In reality, the parties involved in this election had remarkably similar policies, but the framing applied to Choephel’s family (and to all other characters experiencing political strife for the first time) implies a transmission of the modern American political milieu and its deep divisions, as though these ideological rifts and their unpleasant manifestations were an inherent tenet of modern bipartisan politics, but only in the western world, and thus, only stemming from international influence, rather than domestic problems. Dorji, though he completed high school in Bhutan, spent much of his time studying in India and the United States, and he brings an emigrant perspective to his work (his protagonist in Lunana, a young government teacher, wants to move to Australia). Exploring the ways in which American politics and culture trickle down to South Asia is vital, but in The Monk and the Gun, this often comes at the cost of understanding the complexities of this moment in time for Bhutanese politics—a major sea-change that occurred when Dorji was studying in Wisconsin.
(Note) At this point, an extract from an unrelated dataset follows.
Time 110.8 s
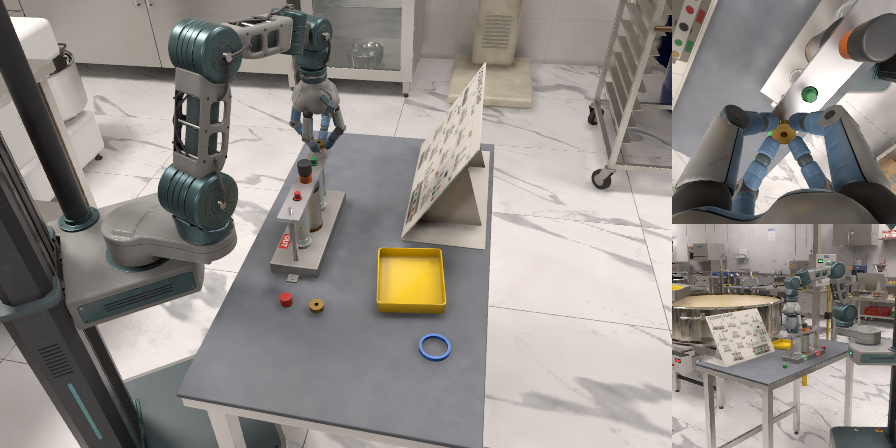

Norbu, whose films loom large over Dorji’s work—and over Bhutanese cinema in general—has reckoned with similar themes throughout his career, especially through the lens of spirituality in an increasingly technological world, in films like Travelers and Magicians (the first production entirely in Bhutan) and in his recent Nepali feature Looking for a Lady With Fangs and a Moustache. Norbu’s image appears several times during The Monk and the Gun, both as a media figure on television and as a religious leader, but by invoking his work to this degree, Dorji sets an incredibly high bar for himself which he often fails to clear.
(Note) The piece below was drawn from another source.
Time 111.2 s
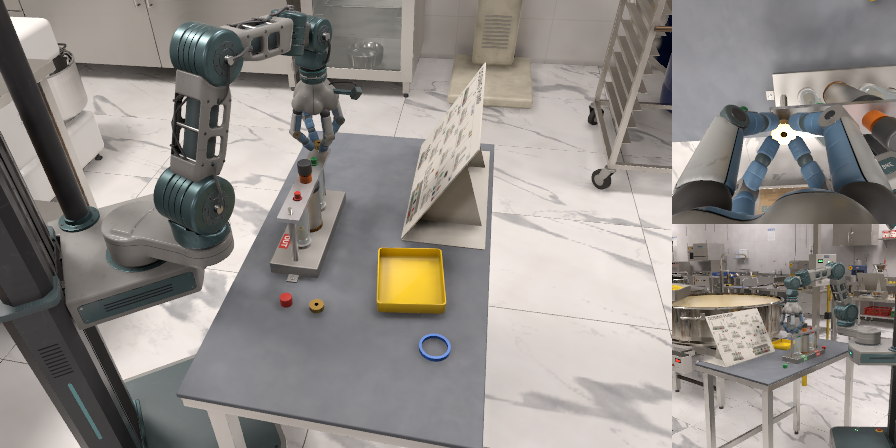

Norbu’s movies have a melodic and introspective sense of spirituality which Dorji seldomly matches in his filmmaking, which tends to be more grounded and naturalistic by design. But by invoking comparisons to Norbu’s work—in which the struggle between eastern and western identity is deeply felt—a film like The Monk and the Gun cannot help but play, at times, like a pale imitation or pastiche, with its distant observations on the differences between east and west embodied by two different characters (Ronald and Tashi), whose conversations need to be translated by a third party (Benji) whose own perspective on these differences is rarely explored. Dorji’s cinematic point of view, in the process, feels borrowed—the way Norbu took stylistic cues from his own mentor, Italian maestro Bernardo Bertolucci, before transforming them—but it never truly becomes his own. It’s as though Dorji were Tashi, following his lama’s dogma without a second thought.
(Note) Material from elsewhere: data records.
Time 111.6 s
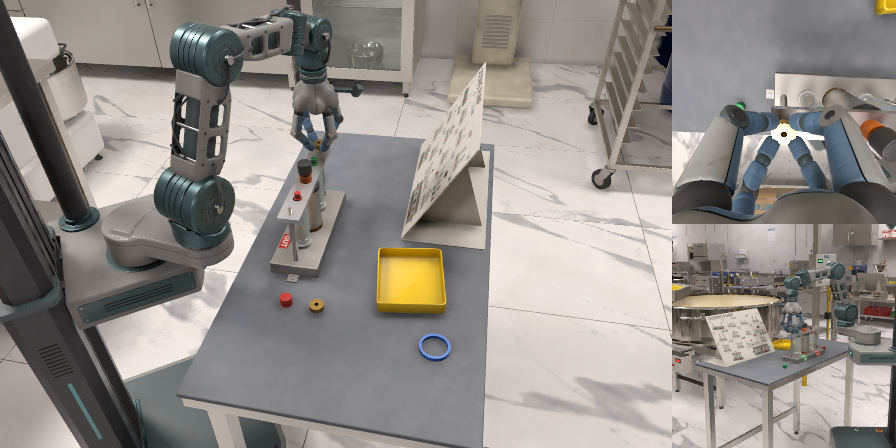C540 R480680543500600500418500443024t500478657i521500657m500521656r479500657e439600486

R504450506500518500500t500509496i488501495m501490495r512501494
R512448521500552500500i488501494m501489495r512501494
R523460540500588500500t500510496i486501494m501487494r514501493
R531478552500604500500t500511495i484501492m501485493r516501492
By the end, The Monk and the Gun manages to execute enough narrative subversions to highlight new dimensions to these cultural differences, especially as they correlate to storytelling expectations. But by the time its numerous subplots collide—or rather, lightly brush up against each other—the film offers little beyond mild inversions of the broad strokes of American life and perspective, which play like observations from a distance too. Ironically, by failing to incisively critique either American or Bhutanese politics, the film itself becomes an embodiment of a cultural zeitgeist split by a prism, as though it exists between two worlds, unable to fully anchor itself to either one.